The newest guidelines call for shocking unstable VT patients with 360 joules, the maximum setting. “The old 200, 300 just doesn’t fly anymore,” he said. “The sooner you defibrillate someone, the better, so you might as well start with the most energy and then use pharmacotherapy adjunctively.”
For stable patients, on the other hand, “you can try to do this with medications.” IV amiodarone is the most frequently used, although IV lidocaine is another option.
Keep in mind, Dr. Elmouchi cautioned, that IV amiodarone “can lead to hypotension, particularly in the initial bolus.” Guidelines indicate using a 300 mg bolus, but “if you have someone who is a little more stable,” he pointed out, give 150 mg over 10 minutes, “and usually the hypotension will not be severe.”

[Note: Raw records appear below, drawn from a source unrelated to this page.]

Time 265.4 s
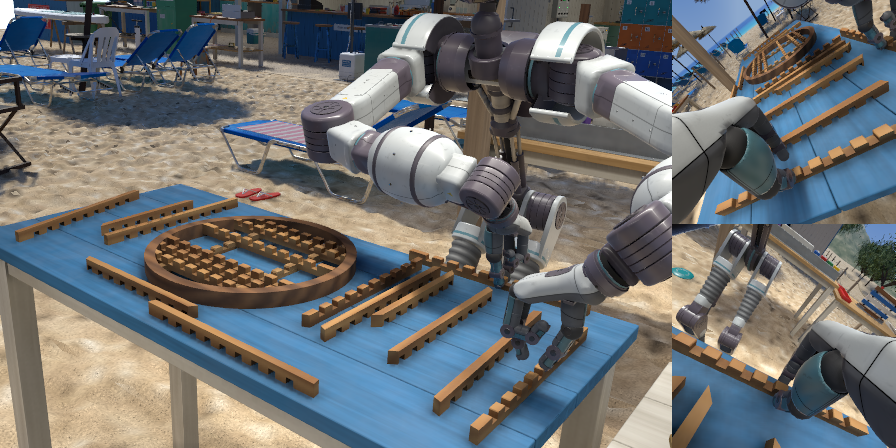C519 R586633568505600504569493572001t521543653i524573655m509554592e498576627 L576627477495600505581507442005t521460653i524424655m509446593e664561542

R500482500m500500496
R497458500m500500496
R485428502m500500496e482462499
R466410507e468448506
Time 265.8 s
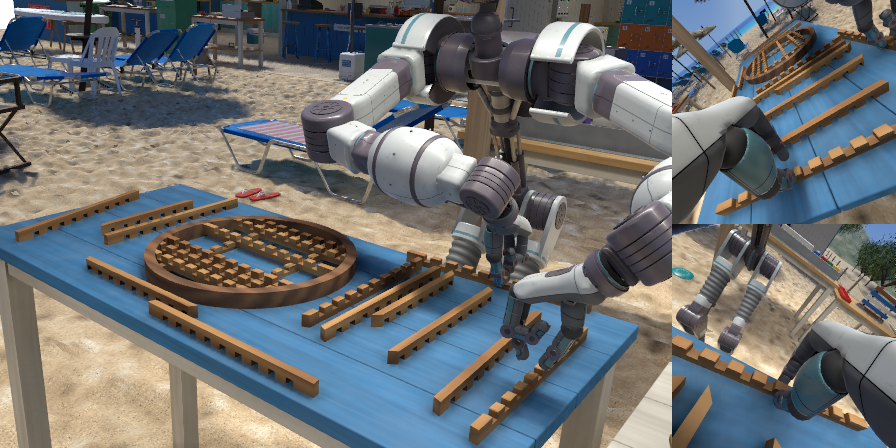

Among patients with ventricular tachycardia, 90% have structural heart disease, either from prior CV surgery, a prior MI, dilated cardiomyopathy or structural heart disease.
But 10% of patients with ventricular tachycardia have completely normal hearts. “You can echo them, get cardiac CTs or MRIs,” he explained, “and their hearts and coronaries are completely normal.”
That small subset of patients, who are said to have idiopathic VT, have an excellent prognosis. For patients with idiopathic VT and a structurally normal heart, IV calcium-channel blockers, beta-blockers or even adenosine may be
able to convert VT back to sinus rhythm.
For patients in VT who have an existing implantable cardioverter-defibrillator, however, Dr. Elmouchi suggested calling your local electrophysiologist or the pacemaker company. “They can actually overdrive pace or pace the VT
faster, and sometimes that will terminate it.”